BSN-prepared nurses who enjoy research may also choose to enter the field of nursing research. Nurse researchers support and coordinate studies related to a wide range of clinical, community and education issues. Research organizations, pharma companies, teaching hospitals, and government agencies are some examples of job settings for nurse researchers. Whether in the hospital or public health environments, providers use this research to evaluate and improve healthcare for millions of people.
What is nursing about?
Increasingly, medicine and nursing are beginning to overlap. There is much talk of interprofessional training and multidisciplinary working, and nurses have been encouraged to adopt as their own some tasks traditionally undertaken by doctors. However, in their operation, practice, and culture, nursing and medicine remain quite different. The oft quoted suggestion is that doctors “cure” or “treat” and that nurses “care”, but this is not upheld by research. In a study of professional boundaries, the management of complex wounds was perceived by nurses as firmly within their domain. Nurses justified their claim to “control” wound treatment by reference to scientific knowledge and practical experience, just as medicine justifies its claim in other areas of treatment. One of the most obvious distinctions between the professions in this study was the contrast between the continual presence of the nurse as opposed to the periodic appearance of the doctor. Lawler raises the same point, and suggests that nurses and patients are “captives” together. Questioning the relevance of scientific knowledge, she argues that nurses and patients are “focused on more immediate concerns and on ways in which experiences can be endured and transcended”. This highlights the particular contribution of nursing, for it is not merely concerned with the body, but is also in an “intimate” and ongoing relationship with the person within the body. Thus nursing becomes concerned with “untidy” things such as emotions and feelings, which traditional natural and social sciences have difficulty accommodating. It is about the interface between the biological and the social, as people reconcile the lived body with the object body in the experience of illness.
How Does Nursing Research Help Patients And Communities?
Staying informed on the latest research enables patients — and the communities they are a part of — to take charge of their health. Research assists nurses with the following:
Developing cost-effective healthcare systems
Educating patients about illnesses and disabilities
Preventing health problems
Promoting well-being and healthy lifestyle choices
Providing care to patients over the lifespan
Meeting the needs of vulnerable populations through appropriate interventions
Teaching patients self-care and ways to manage health conditions
How Does Research In Nursing Aid Health Systems?
Research in nursing can benefit health systems in these ways:
Boosts access to care for vulnerable groups such as the elderly or homeless
Aids in developing cost-effective models for nursing care strategies
Helps identify social and environmental determinants of wellness in individuals, families and communities
Pinpoints phenomena that negatively influence recovery
Reduces the stress patients experience when undergoing surgical procedures, intrusive examinations or continuous monitoring
Role of Nursing Research in Online Programs
Students who enroll in online nursing programs may take courses in research that will help improve their skills.

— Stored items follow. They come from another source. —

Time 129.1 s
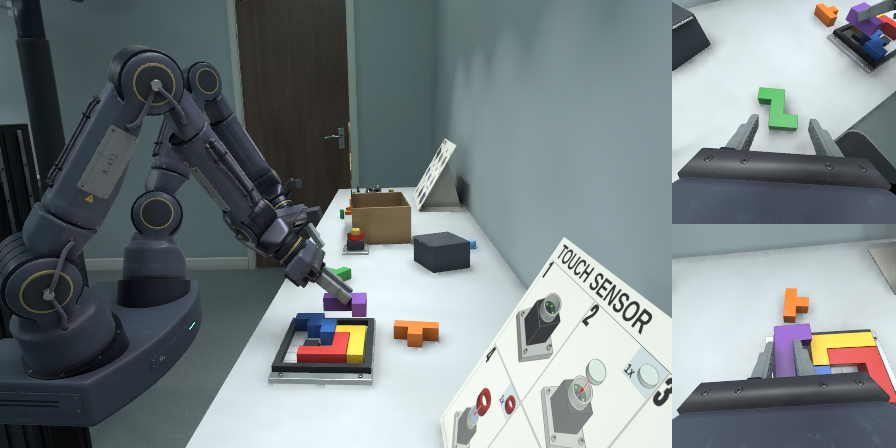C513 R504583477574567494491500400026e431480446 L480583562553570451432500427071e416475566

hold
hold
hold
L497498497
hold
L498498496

Courses in nursing research may introduce research design and analysis, giving the student a basis for learning how to examine, apply and utilize current knowledge. These courses also include evidence-based practice, and the student will receive an overview of current issues in knowledge development.
Today’s healthcare system is complex, and patients have increasingly varied needs. Developing solutions for the health issues of diverse populations requires providers with many different perspectives. Those enrolled in online nursing programs may become professionals who understand the need for nursing research and how to incorporate it into their own practice.